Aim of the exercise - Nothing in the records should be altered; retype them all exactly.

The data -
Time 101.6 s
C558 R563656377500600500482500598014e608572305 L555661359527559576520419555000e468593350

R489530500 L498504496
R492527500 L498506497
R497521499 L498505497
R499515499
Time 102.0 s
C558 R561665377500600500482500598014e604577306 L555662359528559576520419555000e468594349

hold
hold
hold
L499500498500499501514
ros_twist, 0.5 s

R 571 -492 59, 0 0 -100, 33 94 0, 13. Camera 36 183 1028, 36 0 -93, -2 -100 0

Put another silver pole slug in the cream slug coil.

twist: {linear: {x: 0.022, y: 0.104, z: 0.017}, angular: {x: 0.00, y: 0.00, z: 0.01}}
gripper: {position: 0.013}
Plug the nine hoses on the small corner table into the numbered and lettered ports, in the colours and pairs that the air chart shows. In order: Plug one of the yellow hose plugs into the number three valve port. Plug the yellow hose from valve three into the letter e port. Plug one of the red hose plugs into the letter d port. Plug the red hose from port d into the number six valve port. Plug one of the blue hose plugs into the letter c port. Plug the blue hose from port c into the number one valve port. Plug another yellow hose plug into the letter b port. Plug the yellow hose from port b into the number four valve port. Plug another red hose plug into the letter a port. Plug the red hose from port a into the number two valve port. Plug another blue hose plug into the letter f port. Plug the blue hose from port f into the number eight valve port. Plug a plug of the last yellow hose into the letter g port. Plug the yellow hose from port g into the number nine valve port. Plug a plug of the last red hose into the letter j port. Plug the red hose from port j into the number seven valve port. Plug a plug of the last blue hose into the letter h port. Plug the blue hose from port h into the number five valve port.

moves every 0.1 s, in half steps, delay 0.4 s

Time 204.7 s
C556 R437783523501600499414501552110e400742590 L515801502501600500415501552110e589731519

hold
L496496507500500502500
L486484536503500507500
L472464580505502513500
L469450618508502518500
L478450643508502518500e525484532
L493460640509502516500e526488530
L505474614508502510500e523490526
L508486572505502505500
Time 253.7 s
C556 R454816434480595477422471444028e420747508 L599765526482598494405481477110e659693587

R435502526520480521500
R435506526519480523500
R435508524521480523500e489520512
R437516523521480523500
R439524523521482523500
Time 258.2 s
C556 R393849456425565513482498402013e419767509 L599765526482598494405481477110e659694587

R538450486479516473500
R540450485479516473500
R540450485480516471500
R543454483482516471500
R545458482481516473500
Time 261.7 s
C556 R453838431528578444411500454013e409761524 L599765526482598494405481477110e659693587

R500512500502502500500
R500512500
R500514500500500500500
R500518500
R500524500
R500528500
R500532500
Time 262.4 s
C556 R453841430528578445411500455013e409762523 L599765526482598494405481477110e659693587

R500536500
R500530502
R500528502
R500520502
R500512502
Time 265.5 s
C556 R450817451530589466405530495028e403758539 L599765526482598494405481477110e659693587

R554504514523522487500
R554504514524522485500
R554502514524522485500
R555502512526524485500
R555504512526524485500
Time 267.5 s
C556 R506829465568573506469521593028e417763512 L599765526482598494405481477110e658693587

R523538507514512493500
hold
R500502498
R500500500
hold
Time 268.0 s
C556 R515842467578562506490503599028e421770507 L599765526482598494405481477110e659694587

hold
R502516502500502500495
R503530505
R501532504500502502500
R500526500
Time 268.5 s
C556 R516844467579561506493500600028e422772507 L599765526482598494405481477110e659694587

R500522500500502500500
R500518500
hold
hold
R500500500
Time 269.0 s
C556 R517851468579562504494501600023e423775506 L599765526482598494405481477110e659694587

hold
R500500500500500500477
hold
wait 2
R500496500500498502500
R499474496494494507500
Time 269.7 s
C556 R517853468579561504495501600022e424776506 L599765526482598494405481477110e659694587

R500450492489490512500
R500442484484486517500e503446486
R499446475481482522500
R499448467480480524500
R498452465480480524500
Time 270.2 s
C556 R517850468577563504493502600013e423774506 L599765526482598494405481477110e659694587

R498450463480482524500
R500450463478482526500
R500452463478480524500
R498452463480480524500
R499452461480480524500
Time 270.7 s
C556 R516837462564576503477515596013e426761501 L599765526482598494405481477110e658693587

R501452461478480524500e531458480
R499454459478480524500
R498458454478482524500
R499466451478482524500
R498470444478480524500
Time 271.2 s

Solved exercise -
Time 101.6 s
C558 R563656377500600500482500598014e608572305 L555661359527559576520419555000e468593350

R489530500 L498504496
R492527500 L498506497
R497521499 L498505497
R499515499
Time 102.0 s
C558 R561665377500600500482500598014e604577306 L555662359528559576520419555000e468594349

hold
hold
hold
L499500498500499501514
ros_twist, 0.5 s

R 571 -492 59, 0 0 -100, 33 94 0, 13. Camera 36 183 1028, 36 0 -93, -2 -100 0

Put another silver pole slug in the cream slug coil.

twist: {linear: {x: 0.022, y: 0.104, z: 0.017}, angular: {x: 0.00, y: 0.00, z: 0.01}}
gripper: {position: 0.013}
Plug the nine hoses on the small corner table into the numbered and lettered ports, in the colours and pairs that the air chart shows. In order: Plug one of the yellow hose plugs into the number three valve port. Plug the yellow hose from valve three into the letter e port. Plug one of the red hose plugs into the letter d port. Plug the red hose from port d into the number six valve port. Plug one of the blue hose plugs into the letter c port. Plug the blue hose from port c into the number one valve port. Plug another yellow hose plug into the letter b port. Plug the yellow hose from port b into the number four valve port. Plug another red hose plug into the letter a port. Plug the red hose from port a into the number two valve port. Plug another blue hose plug into the letter f port. Plug the blue hose from port f into the number eight valve port. Plug a plug of the last yellow hose into the letter g port. Plug the yellow hose from port g into the number nine valve port. Plug a plug of the last red hose into the letter j port. Plug the red hose from port j into the number seven valve port. Plug a plug of the last blue hose into the letter h port. Plug the blue hose from port h into the number five valve port.

moves every 0.1 s, in half steps, delay 0.4 s

Time 204.7 s
C556 R437783523501600499414501552110e400742590 L515801502501600500415501552110e589731519

hold
L496496507500500502500
L486484536503500507500
L472464580505502513500
L469450618508502518500
L478450643508502518500e525484532
L493460640509502516500e526488530
L505474614508502510500e523490526
L508486572505502505500
Time 253.7 s
C556 R454816434480595477422471444028e420747508 L599765526482598494405481477110e659693587

R435502526520480521500
R435506526519480523500
R435508524521480523500e489520512
R437516523521480523500
R439524523521482523500
Time 258.2 s
C556 R393849456425565513482498402013e419767509 L599765526482598494405481477110e659694587

R538450486479516473500
R540450485479516473500
R540450485480516471500
R543454483482516471500
R545458482481516473500
Time 261.7 s
C556 R453838431528578444411500454013e409761524 L599765526482598494405481477110e659693587

R500512500502502500500
R500512500
R500514500500500500500
R500518500
R500524500
R500528500
R500532500
Time 262.4 s
C556 R453841430528578445411500455013e409762523 L599765526482598494405481477110e659693587

R500536500
R500530502
R500528502
R500520502
R500512502
Time 265.5 s
C556 R450817451530589466405530495028e403758539 L599765526482598494405481477110e659693587

R554504514523522487500
R554504514524522485500
R554502514524522485500
R555502512526524485500
R555504512526524485500
Time 267.5 s
C556 R506829465568573506469521593028e417763512 L599765526482598494405481477110e658693587

R523538507514512493500
hold
R500502498
R500500500
hold
Time 268.0 s
C556 R515842467578562506490503599028e421770507 L599765526482598494405481477110e659694587

hold
R502516502500502500495
R503530505
R501532504500502502500
R500526500
Time 268.5 s
C556 R516844467579561506493500600028e422772507 L599765526482598494405481477110e659694587

R500522500500502500500
R500518500
hold
hold
R500500500
Time 269.0 s
C556 R517851468579562504494501600023e423775506 L599765526482598494405481477110e659694587

hold
R500500500500500500477
hold
wait 2
R500496500500498502500
R499474496494494507500
Time 269.7 s
C556 R517853468579561504495501600022e424776506 L599765526482598494405481477110e659694587

R500450492489490512500
R500442484484486517500e503446486
R499446475481482522500
R499448467480480524500
R498452465480480524500
Time 270.2 s
C556 R517850468577563504493502600013e423774506 L599765526482598494405481477110e659694587

R498450463480482524500
R500450463478482526500
R500452463478480524500
R498452463480480524500
R499452461480480524500
Time 270.7 s
C556 R516837462564576503477515596013e426761501 L599765526482598494405481477110e658693587

R501452461478480524500e531458480
R499454459478480524500
R498458454478482524500
R499466451478482524500
R498470444478480524500
Time 271.2 s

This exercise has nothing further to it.